All text files generated by the solutions are in Unicode format and you can edit them with a Unicode-compatible text editor such as Microsoft NotePad. the Optim solutions recognize Byte Order Mark headers in externally generated files and the following encodings:

  • UTF-8
  • UTF-16
  • UTF-32
  • ASCII
  • Multi-byte
Note: You cannot compare archive files created before version 6.0 with files created using a more recent version of the Optim Data Growth Solution. You can, however, convert early archive files to compare data in the resulting extract files.

Optim server

Every locale (or its translation) that the server is required to handle must reside on the server machine. In other words, the server must have access to the locale of the delegating workstation. A utility, pr0locl.exe, is provided to tell you the locales that are installed on a machine and the locales with which it is compatible. As an example of the output in a Windows environment, see:

Current operating system: Microsoft Windows XP
C runtime locales are:
   LC_CTYPE    = English_United States.1252
   LC_COLLATE  = English_United States.1252
   LC_NUMERIC  = English_United States.1252
   LC_MONETARY = English_United States.1252
   LC_TIME     = English_United States.1252
Language Environment Variables:
   LC_ALL =
   LANG   = 
Windows Locale is:
   LCID      = 1033 (409)
   Code Page = 1252 (4E4)
RT Server requests can run on or from a UNIX
system that has these locales or their derived locales installed
   C
   en_US.ISO8859-1

Optim directories and DB aliases

The Optim solutions support storing data in single-byte (ASCII), universal character encoding (Unicode), and multi-byte character sets. The default character set is single byte. When you create an Optim directory or DB alias using a database for which Optim supports Unicode or multi-byte characters, you are prompted to indicate the character format used for storing data. To use DB aliases with different character sets, the Optim directory must be in Unicode format. If you indicate that the DB alias for the Optim directory database should share connection information with the directory, the DB alias must use the same character set as the directory. The directory and DB aliases can be configured to support Unicode, if character data in your Unicode-enabled database is kept in Unicode format.

Unicode support

The Unicode character set is supported for Oracle, Sybase ASE, Microsoft SQL Server, DB2® for Linux®, UNIX, andWindows, Informix, and DB2 for z/OS® databases. To process data in a Unicode-enabled database, the Optim directory must also be in a Unicode-enabled database and the directory and DB aliases for Unicode-enabled databases must be flagged during the configuration process.

Oracle

Unicode-enabled Oracle database servers commonly use UTF-8 but may use UTF-16. The Oracle client typically uses a single-byte character set. Using char semantics from Oracle Unicode Servers for char type columns (longer than 500) and varchar2 type columns (longer than 1000) is not supported. To prevent any loss of data, the character set used by the database client must be compatible with the character set of the database server. This requirement is enforced as follows:

Version 8i Oracle clients

For release 8i, the character set for the Oracle client is set in the NLS_LANG environment variable, for example:

  • SET NLS_LANG=AMERICAN_AMERICA.UTF8

Restart the Optim solution, the configuration program, or both after making any changes to the character set.

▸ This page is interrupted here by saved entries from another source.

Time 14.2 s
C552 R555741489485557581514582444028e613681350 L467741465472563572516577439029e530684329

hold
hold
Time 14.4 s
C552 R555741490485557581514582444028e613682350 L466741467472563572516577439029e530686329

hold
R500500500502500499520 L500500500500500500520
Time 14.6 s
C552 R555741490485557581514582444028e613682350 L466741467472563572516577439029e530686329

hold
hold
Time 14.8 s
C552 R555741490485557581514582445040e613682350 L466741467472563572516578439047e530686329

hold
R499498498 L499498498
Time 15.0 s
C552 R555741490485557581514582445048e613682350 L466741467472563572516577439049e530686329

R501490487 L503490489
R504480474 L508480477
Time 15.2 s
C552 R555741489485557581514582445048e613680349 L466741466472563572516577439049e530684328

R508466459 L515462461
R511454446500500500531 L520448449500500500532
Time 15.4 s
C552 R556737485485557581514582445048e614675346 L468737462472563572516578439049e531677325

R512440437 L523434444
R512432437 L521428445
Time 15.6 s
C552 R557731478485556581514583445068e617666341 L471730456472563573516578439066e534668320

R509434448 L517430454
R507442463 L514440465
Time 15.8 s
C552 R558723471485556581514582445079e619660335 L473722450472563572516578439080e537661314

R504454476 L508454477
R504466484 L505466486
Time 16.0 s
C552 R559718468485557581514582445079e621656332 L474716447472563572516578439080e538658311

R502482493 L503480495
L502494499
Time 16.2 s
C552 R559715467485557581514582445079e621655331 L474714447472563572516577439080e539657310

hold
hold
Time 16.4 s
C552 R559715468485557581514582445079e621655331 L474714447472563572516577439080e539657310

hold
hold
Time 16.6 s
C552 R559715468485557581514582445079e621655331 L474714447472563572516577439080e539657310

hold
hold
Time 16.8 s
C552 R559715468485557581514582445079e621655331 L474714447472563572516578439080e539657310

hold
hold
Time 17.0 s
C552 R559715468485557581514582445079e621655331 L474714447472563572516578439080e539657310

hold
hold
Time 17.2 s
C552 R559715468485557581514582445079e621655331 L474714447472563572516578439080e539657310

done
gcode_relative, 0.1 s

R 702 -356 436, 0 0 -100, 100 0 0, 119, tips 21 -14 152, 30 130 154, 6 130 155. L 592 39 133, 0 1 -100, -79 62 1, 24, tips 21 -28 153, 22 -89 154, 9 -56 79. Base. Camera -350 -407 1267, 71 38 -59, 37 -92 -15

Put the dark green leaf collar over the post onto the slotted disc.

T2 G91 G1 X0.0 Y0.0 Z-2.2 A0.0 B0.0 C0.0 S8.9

  1. If the client uses a Unicode character set, the database server must also use a Unicode character set. The Optim directory must reside in a Unicode-enabled database and the directory and DB alias for the database must be configured for Unicode data.
  2. If the database server does not use a Unicode character set, the client cannot use one either. The DB alias for the database must not be configured for Unicode data.
  3. If the database server uses a Unicode character set and the client does not, an error results.

Version 9.0 and later Oracle clients

For releases 9.0 and later, the character set for the Oracle client is set in the NLS_LANG environment variable, for example:

  • SET NLS_LANG=AMERICAN_AMERICA.AL32UTF8

Restart the Optim solution, the configuration program, or both after making any changes to the character set.

Version 9.2 and later Oracle clients.

  1. If the client uses a DB alias configured for Unicode data to connect to a Unicode database, the client character set is automatically set to match the server character set.
  2. If the client uses a DB alias that is not configured for Unicode data to connect to a Unicode database, an error results.
  3. If the client uses a DB alias that is not configured for Unicode data to connect to a non-Unicode database, the client character set is automatically set to match that of the server. (See Character formats for a list of supported character sets.)
  4. If the client uses a DB alias that is configured for Unicode data to connect to a non-Unicode database, an error results.
  5. If the workstation for the Oracle client uses a non-Unicode character set that is not supported, an error results.
  6. If the character set for the database server is not supported, an error results.

Microsoft SQL Server

Because SQL Server does not differentiate on the basis of Unicode characteristics, you need not indicate whether an Optim directory or DB alias is kept in Unicode format. However, the following rules apply:

  1. An Optim directory in an SQL Server database is kept in Unicode format. You must indicate whether any DB aliases for Unicode-supported databases are to be kept in Unicode format.
  2. A DB Alias for an SQL Server database must use the same character format as the Optim directory.

Sybase ASE

To prevent any loss of data, the character set used by the Sybase ASE database client must be compatible with the character set of the database server. This requirement is enforced as follows:

  1. If the client uses a DB alias configured for Unicode data to connect to a Unicode database, the client character set is automatically set to match the server character set.
  2. If the client uses a DB alias that is not configured for Unicode data to connect to a Unicode database, an error results.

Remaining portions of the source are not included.